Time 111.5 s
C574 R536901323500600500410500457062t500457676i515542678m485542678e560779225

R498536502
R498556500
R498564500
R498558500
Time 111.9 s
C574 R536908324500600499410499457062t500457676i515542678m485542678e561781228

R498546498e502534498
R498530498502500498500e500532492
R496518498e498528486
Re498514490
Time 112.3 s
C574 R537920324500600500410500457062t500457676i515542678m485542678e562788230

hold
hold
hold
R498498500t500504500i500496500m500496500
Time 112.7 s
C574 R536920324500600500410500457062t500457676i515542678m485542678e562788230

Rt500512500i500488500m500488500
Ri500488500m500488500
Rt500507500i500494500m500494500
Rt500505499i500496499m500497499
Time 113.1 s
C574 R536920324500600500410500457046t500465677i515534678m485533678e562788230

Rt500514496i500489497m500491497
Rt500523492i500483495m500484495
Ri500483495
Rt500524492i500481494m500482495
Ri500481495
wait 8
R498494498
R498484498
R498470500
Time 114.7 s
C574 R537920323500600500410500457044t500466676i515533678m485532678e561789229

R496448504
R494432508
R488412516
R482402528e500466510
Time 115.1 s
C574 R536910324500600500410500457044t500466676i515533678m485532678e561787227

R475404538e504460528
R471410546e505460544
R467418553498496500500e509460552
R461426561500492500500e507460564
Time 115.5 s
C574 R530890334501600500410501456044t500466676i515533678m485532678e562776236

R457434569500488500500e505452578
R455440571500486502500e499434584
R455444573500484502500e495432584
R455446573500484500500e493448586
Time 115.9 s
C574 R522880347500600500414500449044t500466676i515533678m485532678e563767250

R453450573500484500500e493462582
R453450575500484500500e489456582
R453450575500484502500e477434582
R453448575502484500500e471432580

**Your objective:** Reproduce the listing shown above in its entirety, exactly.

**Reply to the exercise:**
Time 111.5 s
C574 R536901323500600500410500457062t500457676i515542678m485542678e560779225

R498536502
R498556500
R498564500
R498558500
Time 111.9 s
C574 R536908324500600499410499457062t500457676i515542678m485542678e561781228

R498546498e502534498
R498530498502500498500e500532492
R496518498e498528486
Re498514490
Time 112.3 s
C574 R537920324500600500410500457062t500457676i515542678m485542678e562788230

hold
hold
hold
R498498500t500504500i500496500m500496500
Time 112.7 s
C574 R536920324500600500410500457062t500457676i515542678m485542678e562788230

Rt500512500i500488500m500488500
Ri500488500m500488500
Rt500507500i500494500m500494500
Rt500505499i500496499m500497499
Time 113.1 s
C574 R536920324500600500410500457046t500465677i515534678m485533678e562788230

Rt500514496i500489497m500491497
Rt500523492i500483495m500484495
Ri500483495
Rt500524492i500481494m500482495
Ri500481495
wait 8
R498494498
R498484498
R498470500
Time 114.7 s
C574 R537920323500600500410500457044t500466676i515533678m485532678e561789229

R496448504
R494432508
R488412516
R482402528e500466510
Time 115.1 s
C574 R536910324500600500410500457044t500466676i515533678m485532678e561787227

R475404538e504460528
R471410546e505460544
R467418553498496500500e509460552
R461426561500492500500e507460564
Time 115.5 s
C574 R530890334501600500410501456044t500466676i515533678m485532678e562776236

R457434569500488500500e505452578
R455440571500486502500e499434584
R455444573500484502500e495432584
R455446573500484500500e493448586
Time 115.9 s
C574 R522880347500600500414500449044t500466676i515533678m485532678e563767250

R453450573500484500500e493462582
R453450575500484500500e489456582
R453450575500484502500e477434582
R453448575502484500500e471432580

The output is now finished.